At the San Antonio Breast Cancer Symposium in 2024, Eli Lilly's SERD imlunestrant, on its own, also appeared to stave off cancer progression longer than standard endocrine therapy in patients with ER-positive advanced breast cancer who developed resistance to frontline hormone therapy due to ESR1 mutations. However, in the same Phase III EMBER-3 trial, when the SERD was given as a second-line treatment with Verzenio, the combination benefited patients not only if they had ESR1-driven endocrine resistance but also if they'd developed resistance through other mechanisms.

If approved, camizestrant could face competition from these SERDs and Olema Oncology's complete estrogen receptor antagonist palazestrant, which the company is evaluating in one Phase III clinical trial and is planning to study in a second beginning this year.
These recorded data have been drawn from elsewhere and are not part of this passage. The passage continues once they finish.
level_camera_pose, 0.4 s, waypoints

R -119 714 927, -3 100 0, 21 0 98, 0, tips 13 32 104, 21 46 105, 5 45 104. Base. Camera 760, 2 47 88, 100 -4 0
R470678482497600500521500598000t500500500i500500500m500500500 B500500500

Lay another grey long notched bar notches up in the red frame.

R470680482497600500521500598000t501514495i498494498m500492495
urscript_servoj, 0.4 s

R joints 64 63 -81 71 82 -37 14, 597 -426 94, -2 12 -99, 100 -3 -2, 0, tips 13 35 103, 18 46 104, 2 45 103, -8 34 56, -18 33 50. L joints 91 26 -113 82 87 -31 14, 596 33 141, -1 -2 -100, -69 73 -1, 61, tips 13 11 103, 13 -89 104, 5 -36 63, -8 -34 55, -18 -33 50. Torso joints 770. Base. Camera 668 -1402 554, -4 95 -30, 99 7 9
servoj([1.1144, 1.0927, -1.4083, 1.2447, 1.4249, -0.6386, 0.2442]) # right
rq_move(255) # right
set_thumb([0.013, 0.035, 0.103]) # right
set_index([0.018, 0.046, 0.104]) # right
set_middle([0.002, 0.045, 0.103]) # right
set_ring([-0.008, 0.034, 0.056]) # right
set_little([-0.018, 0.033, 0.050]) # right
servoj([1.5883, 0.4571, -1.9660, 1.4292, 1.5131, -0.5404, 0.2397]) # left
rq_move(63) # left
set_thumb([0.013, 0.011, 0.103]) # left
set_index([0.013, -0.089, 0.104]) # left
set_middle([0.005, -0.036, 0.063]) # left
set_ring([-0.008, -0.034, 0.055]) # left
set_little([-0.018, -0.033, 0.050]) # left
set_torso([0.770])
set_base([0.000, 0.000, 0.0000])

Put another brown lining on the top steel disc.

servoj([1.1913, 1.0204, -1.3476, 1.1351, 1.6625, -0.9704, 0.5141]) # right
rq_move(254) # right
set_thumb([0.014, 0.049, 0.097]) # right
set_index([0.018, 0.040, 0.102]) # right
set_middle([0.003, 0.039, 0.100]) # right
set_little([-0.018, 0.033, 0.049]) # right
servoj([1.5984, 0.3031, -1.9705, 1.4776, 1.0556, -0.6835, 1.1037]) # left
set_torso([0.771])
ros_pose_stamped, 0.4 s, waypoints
Like camizestrant, palazestrant is designed to block the estrogen receptor and also to degrade it. In a Phase II trial of palazestrant in patients with estrogen receptor-positive, HER2-negative advanced or metastatic breast cancer who relapsed or progressed on one or two lines of prior therapy, ESR1-mutant patients on palazestrant had a 7.3-month median progression-free survival. If all goes well, Olema is looking ahead to a possible 2027 launch for palazestrant.

Q4 2024 performance

Outside of its breast cancer program, several precision oncology assets in AstraZeneca's pipeline performed well during Q4. The firm's top-selling oncology product, the EGFR inhibitor Tagrisso (osimertinib) recorded sales of $1.70 billion in Q4 2024, an increase of 20 percent compared to Q4 2023. The company markets Tagrisso as an adjuvant and first-line therapy for EGFR-mutated non-small cell lung cancer.
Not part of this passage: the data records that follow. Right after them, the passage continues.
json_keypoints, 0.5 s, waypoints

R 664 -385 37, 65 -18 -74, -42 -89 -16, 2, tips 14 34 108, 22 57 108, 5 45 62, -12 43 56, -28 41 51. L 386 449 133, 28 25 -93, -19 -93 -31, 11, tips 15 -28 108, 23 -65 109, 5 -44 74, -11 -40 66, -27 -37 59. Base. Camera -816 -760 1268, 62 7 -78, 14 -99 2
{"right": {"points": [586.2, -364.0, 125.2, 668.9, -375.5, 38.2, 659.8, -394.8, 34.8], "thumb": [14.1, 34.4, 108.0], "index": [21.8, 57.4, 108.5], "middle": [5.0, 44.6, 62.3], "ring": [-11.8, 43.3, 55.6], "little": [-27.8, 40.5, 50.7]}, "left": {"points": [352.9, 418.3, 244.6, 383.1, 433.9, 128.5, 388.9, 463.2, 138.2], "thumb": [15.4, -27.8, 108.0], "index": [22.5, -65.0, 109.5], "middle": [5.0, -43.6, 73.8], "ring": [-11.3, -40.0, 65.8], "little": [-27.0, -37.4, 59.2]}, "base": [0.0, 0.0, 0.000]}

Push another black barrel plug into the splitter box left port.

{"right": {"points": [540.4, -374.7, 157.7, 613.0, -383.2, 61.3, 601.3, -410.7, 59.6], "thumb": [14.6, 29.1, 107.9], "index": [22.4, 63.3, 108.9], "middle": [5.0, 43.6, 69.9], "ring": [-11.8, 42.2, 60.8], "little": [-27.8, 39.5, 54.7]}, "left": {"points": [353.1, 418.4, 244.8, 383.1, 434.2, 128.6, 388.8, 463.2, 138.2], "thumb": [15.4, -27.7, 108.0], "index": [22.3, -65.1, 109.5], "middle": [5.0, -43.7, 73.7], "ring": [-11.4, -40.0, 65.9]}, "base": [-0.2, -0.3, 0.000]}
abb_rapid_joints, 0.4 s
Fredrickson said Tagrisso's uptake was strong across all indications. "In the front-line setting, Tagrisso achieved over 75 percent market share globally, with close to 85 percent market share in the US," he said, noting that the drug made steady gains in the adjuvant setting and had encouraging early launch uptake in early-stage unresectable lung cancer.

Over the same period, sales for the PARP inhibitor Lynparza (olaparib) increased 46 percent to $1.44 billion, and sales of the immunotherapy Imfinzi (durvalumab) increased 16 percent to $1.25 billion. Lynparza's sales triggered a $600 million milestone payment in the fourth quarter from a 2017 codevelopment and co-commercialization agreement with Merck, Fredrickson said.

AstraZeneca posted a profit of $1.5 billion, or $.97 per share, in Q4 2024, compared to a profit of $959 million, or $.62 per share, in Q4 2023. The consensus Wall Street EPS estimate was $.81.

Full-year 2024

In 2024, AstraZeneca's total revenue was $54.07 billion, an 18 percent increase compared to $45.81 billion in 2023 and beating the $53.38 billion that analysts were expecting on average.

The oncology segment contributed $22.35 billion, a 21 percent increase compared to 2023. Over the same period, sales of Tagrisso increased 13 percent to $6.58 billion and Lynparza sales increased 20 percent to $3.67 billion. Sales of Imfinzi jumped 17 percent to $4.72 billion, and Enhertu brought in $1.98 billion, 54 percent more than in 2023.

The firm recorded a profit of $7.04 billion in 2024, or $4.54 per share, compared to $5.96 billion, or $3.84 per share, in 2023. Analysts, on average, had projected EPS of $4.10.

AstraZeneca finished the year with $5.49 billion in cash and cash equivalents.

In 2025, the company expects total revenue to increase by a high-single-digit percentage.